Psychedelic Gems 9 beginnt mit Ellis Island aus Hamm. Die frisch gestartete Band hatte einen eigenen Song progressiver Spielart am Wickel, der was hat, aber den Gesang nicht besonders überzeugend präsentiert. Der Klang ist etwas breiig, und doch kann das Stück sich hören lassen, vor allem wegen der Gitarrenarbeit. Waniyetula aus Frankfurt/Main spielten "Lindis Farne" - dieselbe Aufnahme ist bereits auf deren Livealbum "Iron City" enthalten, vom gleichen Label Garden of Delights, das auch Psychedelic Gems veröffentlicht. Schönes Stück, keine Frage, und gut gespielt. Die weiteren 8 Stücke sind am 05.12.1971 gespielt und aufgezeichnet worden. Prosper I aus Bottrop mussten auf Grund der Erkrankung ihres Schlagzeugers mit einem Ersatzmann spielen und dafür ein schlichteres Set einproben, dass sie relativ perfekt rüberbringen. Ihr progressiver Bluesrock geht gut ab und hat detailreiche und detaillierte Qualität. Teraohm aus Dortmund/Bochum im Anschluss liefern sich über 13 Minuten eine elektronisch-avantgardistische Psychedelic Schlacht mit gutem Schlagzeuger (inklusive Solo). Harmony Row aus Recklinghausen sezierten Gershwins "Summertime" über 12 Minuten mit - wieder - sehr gutem Schlagzeuger. Technisch ausgereift, sind auch der Gitarrist und der Bassist, alle drei augenscheinlich jazzbeleckt, hervorragend dabei gewesen, dem Klassiker fetten Bluesrock einzuhauchen.

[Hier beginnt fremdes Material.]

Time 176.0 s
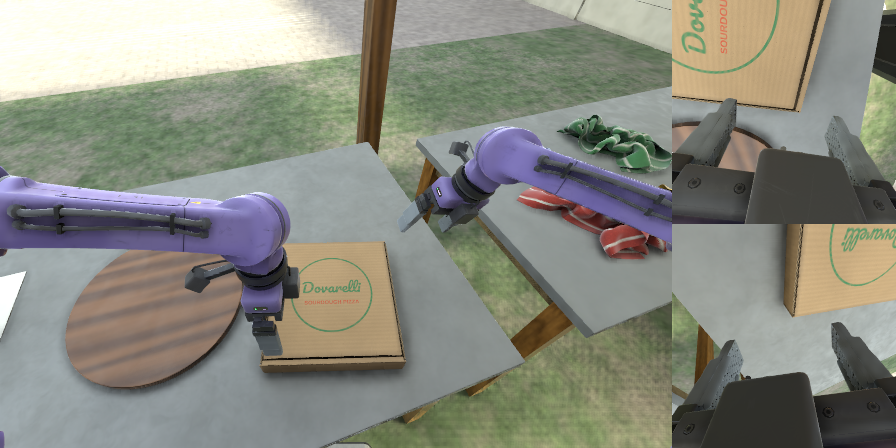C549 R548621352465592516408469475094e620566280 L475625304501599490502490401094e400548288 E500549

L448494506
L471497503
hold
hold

Rasant und sehr gut!
Waniyetula sind danach noch einmal mit zwei Stücken zu hören, die ebenfalls überzeugen. Die letzten knappen 10 Minuten gehören dem CD-Opener Ellis Island, die sich eher schlicht zwischen Blues und Rock austoben, nett, nicht viel mehr.
Der handwerklich-technische Unterschied des Festivals von 1970 und 1971 ist sehr deutlich. Während 1970 viel experimentiert wurde und Sound wie Handwerk überwiegend Schmerzen bereiten, ist die 1971er Auflage von wesentlich besseren Musikern und weitaus einnehmenderem Klang gekennzeichnet. Beide CDs sind aus historischen Gründen interessant, numero 9 ebenfalls aus rockmusikalischer Sicht.